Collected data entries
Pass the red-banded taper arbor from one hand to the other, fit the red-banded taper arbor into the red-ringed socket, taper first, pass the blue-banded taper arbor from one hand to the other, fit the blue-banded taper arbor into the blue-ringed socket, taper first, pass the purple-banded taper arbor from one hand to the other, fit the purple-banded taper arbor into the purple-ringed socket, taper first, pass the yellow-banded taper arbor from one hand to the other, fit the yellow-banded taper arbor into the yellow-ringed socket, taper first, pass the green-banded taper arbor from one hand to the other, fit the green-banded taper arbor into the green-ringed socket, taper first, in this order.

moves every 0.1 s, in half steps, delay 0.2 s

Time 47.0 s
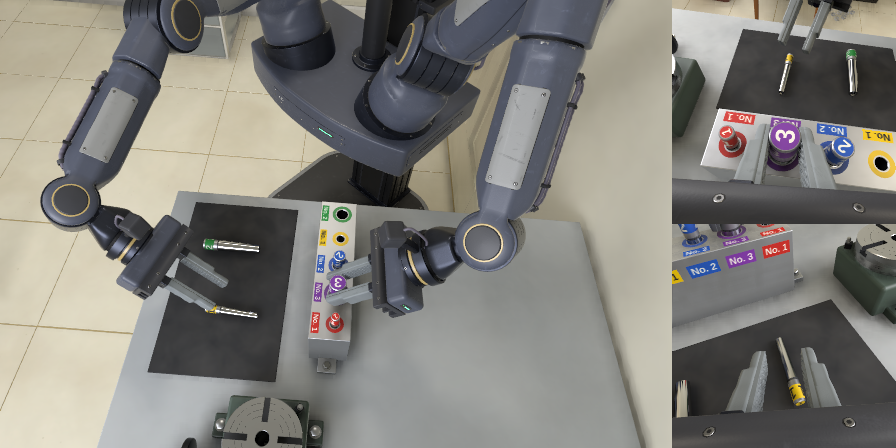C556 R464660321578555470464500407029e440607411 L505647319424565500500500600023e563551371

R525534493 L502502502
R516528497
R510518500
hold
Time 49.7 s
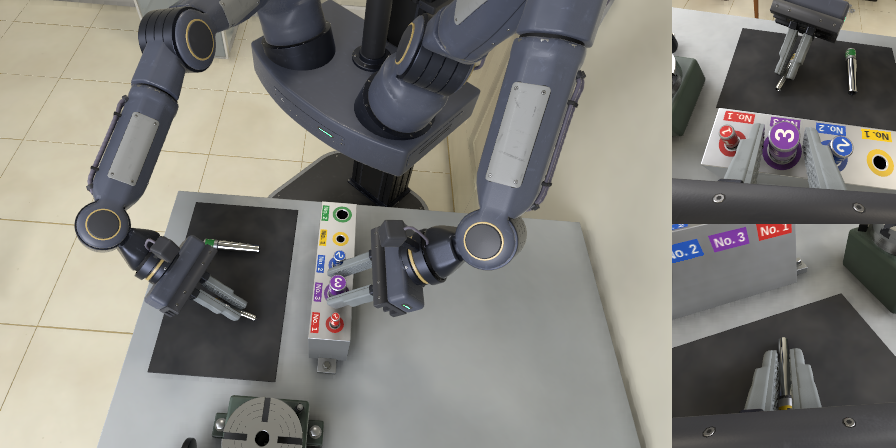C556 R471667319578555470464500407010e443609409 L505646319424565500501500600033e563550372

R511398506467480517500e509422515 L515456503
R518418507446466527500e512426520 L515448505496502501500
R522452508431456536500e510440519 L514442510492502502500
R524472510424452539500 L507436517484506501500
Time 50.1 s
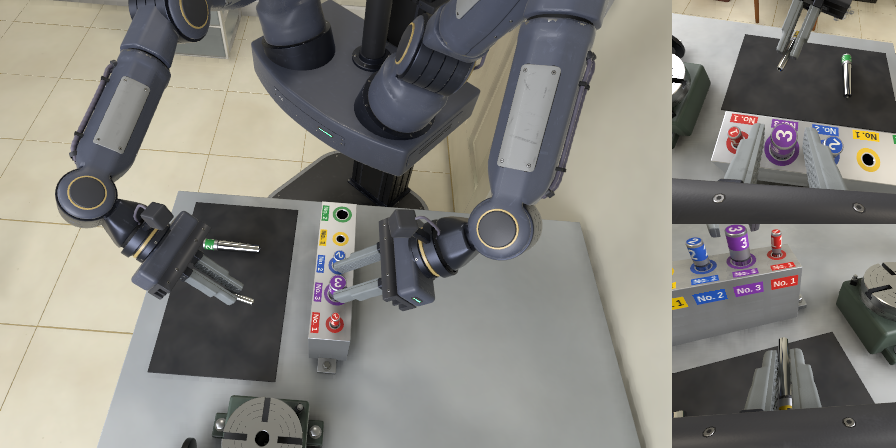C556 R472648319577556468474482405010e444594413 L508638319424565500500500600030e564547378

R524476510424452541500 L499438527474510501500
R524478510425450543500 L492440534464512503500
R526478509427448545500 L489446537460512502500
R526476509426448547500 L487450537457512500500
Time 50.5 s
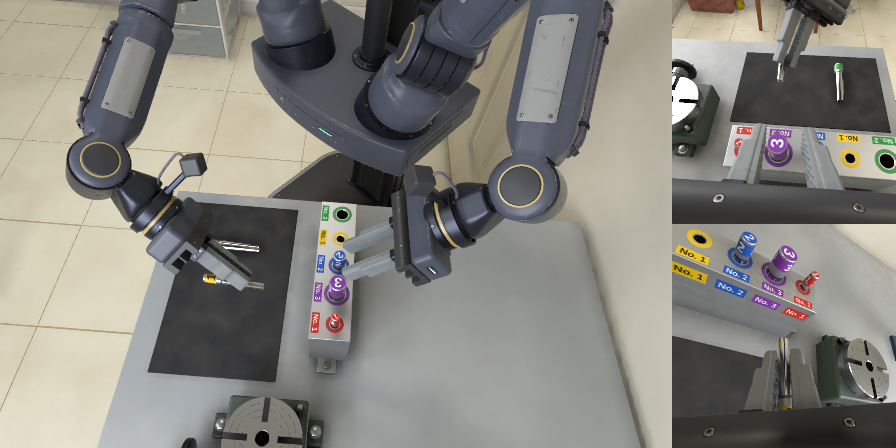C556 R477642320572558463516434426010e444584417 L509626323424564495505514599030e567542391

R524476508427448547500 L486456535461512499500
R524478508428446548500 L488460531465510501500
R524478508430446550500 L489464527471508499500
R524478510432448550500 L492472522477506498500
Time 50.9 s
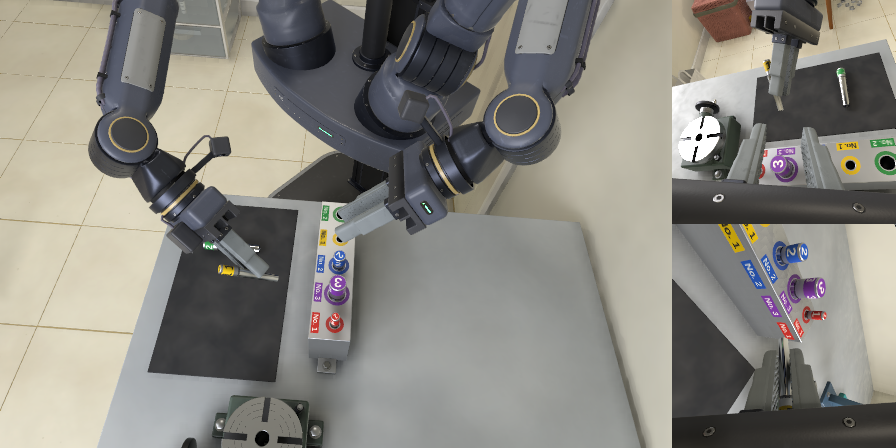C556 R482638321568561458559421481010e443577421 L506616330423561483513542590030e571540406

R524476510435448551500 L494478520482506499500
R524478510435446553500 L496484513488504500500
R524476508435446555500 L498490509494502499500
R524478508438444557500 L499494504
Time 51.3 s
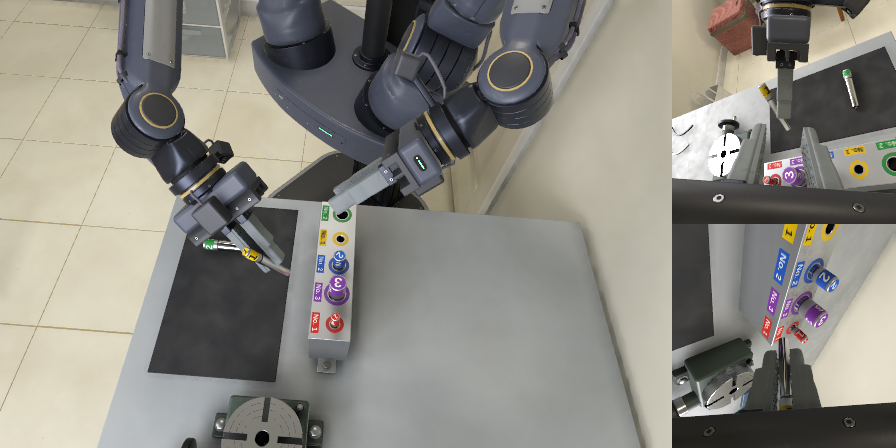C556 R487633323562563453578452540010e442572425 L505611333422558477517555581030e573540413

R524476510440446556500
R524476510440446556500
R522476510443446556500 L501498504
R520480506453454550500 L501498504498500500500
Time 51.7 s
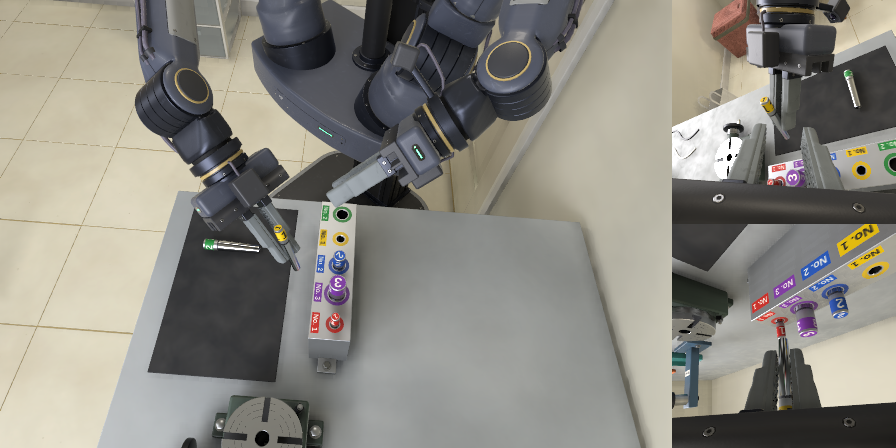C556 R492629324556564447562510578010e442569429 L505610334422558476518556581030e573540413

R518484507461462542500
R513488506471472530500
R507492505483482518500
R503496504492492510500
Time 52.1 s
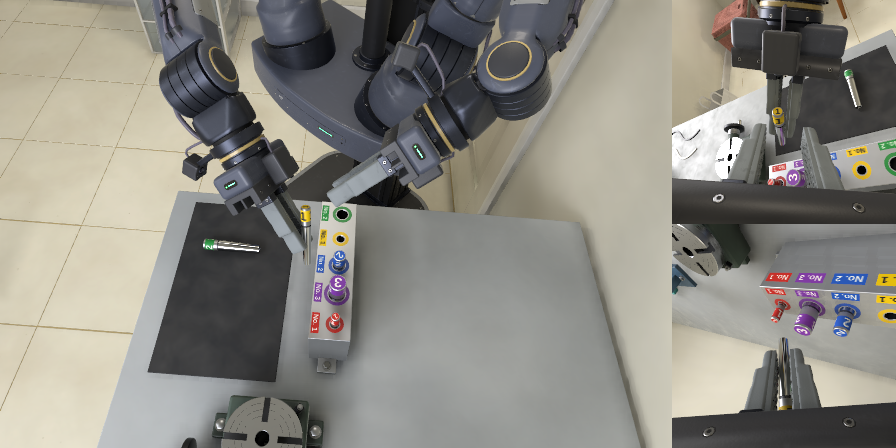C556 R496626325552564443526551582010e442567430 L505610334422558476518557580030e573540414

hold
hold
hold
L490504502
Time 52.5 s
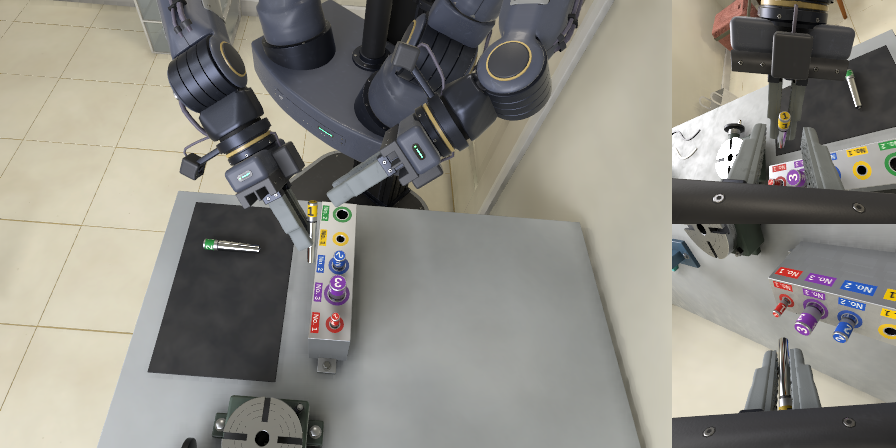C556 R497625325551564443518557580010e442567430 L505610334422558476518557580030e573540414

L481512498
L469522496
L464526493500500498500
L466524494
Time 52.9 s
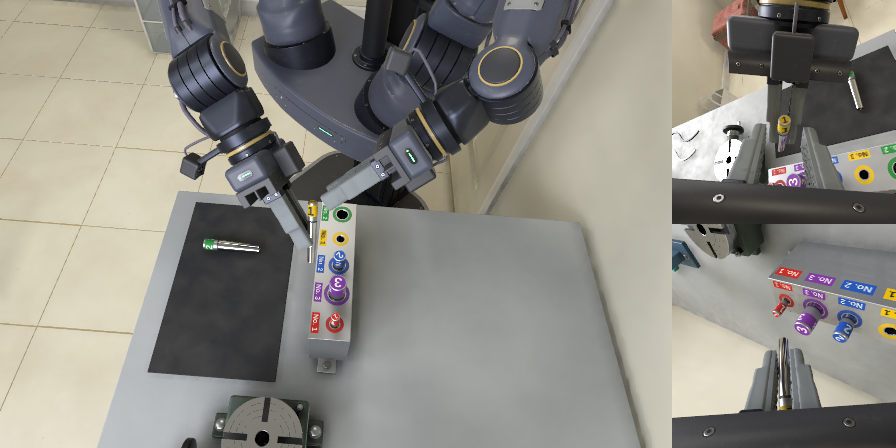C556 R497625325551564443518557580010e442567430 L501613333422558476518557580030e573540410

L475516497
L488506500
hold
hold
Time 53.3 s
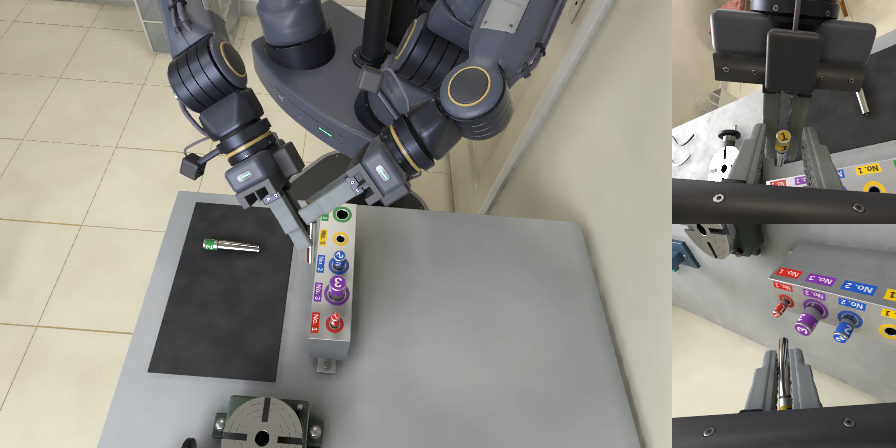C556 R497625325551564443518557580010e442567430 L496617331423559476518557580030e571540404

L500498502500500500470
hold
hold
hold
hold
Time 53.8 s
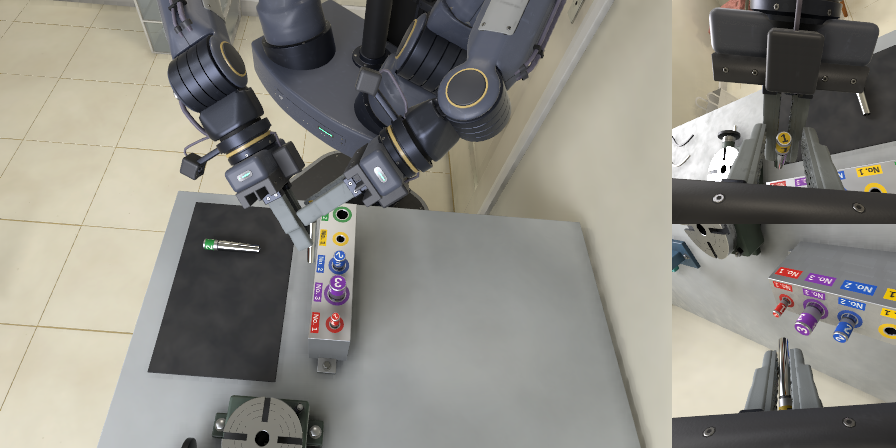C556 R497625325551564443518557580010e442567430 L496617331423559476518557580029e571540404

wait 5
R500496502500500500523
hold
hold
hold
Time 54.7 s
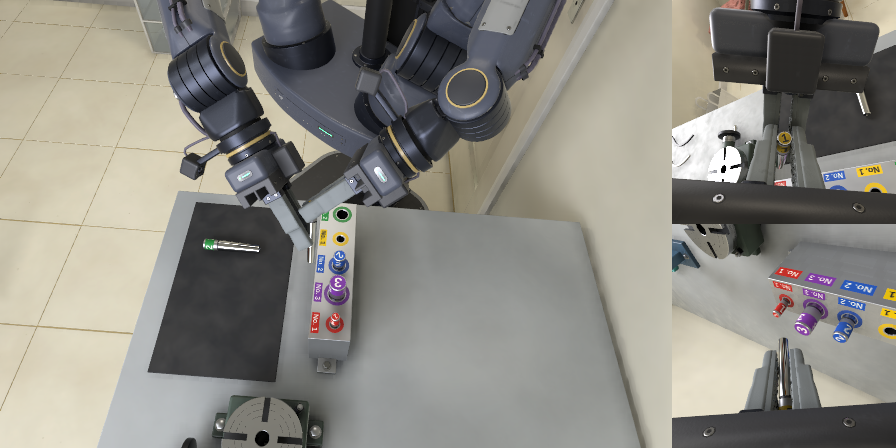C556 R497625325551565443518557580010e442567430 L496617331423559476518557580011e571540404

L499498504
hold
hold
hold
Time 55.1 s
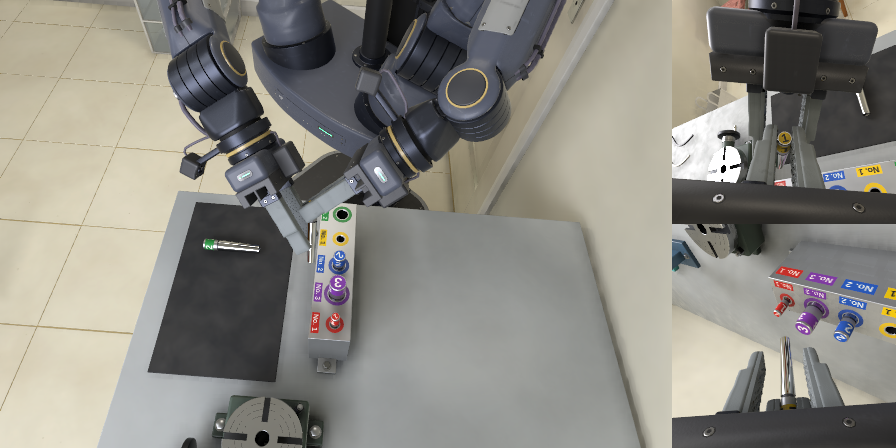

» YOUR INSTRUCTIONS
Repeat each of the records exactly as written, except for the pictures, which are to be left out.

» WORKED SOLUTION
Pass the red-banded taper arbor from one hand to the other, fit the red-banded taper arbor into the red-ringed socket, taper first, pass the blue-banded taper arbor from one hand to the other, fit the blue-banded taper arbor into the blue-ringed socket, taper first, pass the purple-banded taper arbor from one hand to the other, fit the purple-banded taper arbor into the purple-ringed socket, taper first, pass the yellow-banded taper arbor from one hand to the other, fit the yellow-banded taper arbor into the yellow-ringed socket, taper first, pass the green-banded taper arbor from one hand to the other, fit the green-banded taper arbor into the green-ringed socket, taper first, in this order.

moves every 0.1 s, in half steps, delay 0.2 s

Time 47.0 s
C556 R464660321578555470464500407029e440607411 L505647319424565500500500600023e563551371

R525534493 L502502502
R516528497
R510518500
hold
Time 49.7 s
C556 R471667319578555470464500407010e443609409 L505646319424565500501500600033e563550372

R511398506467480517500e509422515 L515456503
R518418507446466527500e512426520 L515448505496502501500
R522452508431456536500e510440519 L514442510492502502500
R524472510424452539500 L507436517484506501500
Time 50.1 s
C556 R472648319577556468474482405010e444594413 L508638319424565500500500600030e564547378

R524476510424452541500 L499438527474510501500
R524478510425450543500 L492440534464512503500
R526478509427448545500 L489446537460512502500
R526476509426448547500 L487450537457512500500
Time 50.5 s
C556 R477642320572558463516434426010e444584417 L509626323424564495505514599030e567542391

R524476508427448547500 L486456535461512499500
R524478508428446548500 L488460531465510501500
R524478508430446550500 L489464527471508499500
R524478510432448550500 L492472522477506498500
Time 50.9 s
C556 R482638321568561458559421481010e443577421 L506616330423561483513542590030e571540406

R524476510435448551500 L494478520482506499500
R524478510435446553500 L496484513488504500500
R524476508435446555500 L498490509494502499500
R524478508438444557500 L499494504
Time 51.3 s
C556 R487633323562563453578452540010e442572425 L505611333422558477517555581030e573540413

R524476510440446556500
R524476510440446556500
R522476510443446556500 L501498504
R520480506453454550500 L501498504498500500500
Time 51.7 s
C556 R492629324556564447562510578010e442569429 L505610334422558476518556581030e573540413

R518484507461462542500
R513488506471472530500
R507492505483482518500
R503496504492492510500
Time 52.1 s
C556 R496626325552564443526551582010e442567430 L505610334422558476518557580030e573540414

hold
hold
hold
L490504502
Time 52.5 s
C556 R497625325551564443518557580010e442567430 L505610334422558476518557580030e573540414

L481512498
L469522496
L464526493500500498500
L466524494
Time 52.9 s
C556 R497625325551564443518557580010e442567430 L501613333422558476518557580030e573540410

L475516497
L488506500
hold
hold
Time 53.3 s
C556 R497625325551564443518557580010e442567430 L496617331423559476518557580030e571540404

L500498502500500500470
hold
hold
hold
hold
Time 53.8 s
C556 R497625325551564443518557580010e442567430 L496617331423559476518557580029e571540404

wait 5
R500496502500500500523
hold
hold
hold
Time 54.7 s
C556 R497625325551565443518557580010e442567430 L496617331423559476518557580011e571540404

L499498504
hold
hold
hold
Time 55.1 s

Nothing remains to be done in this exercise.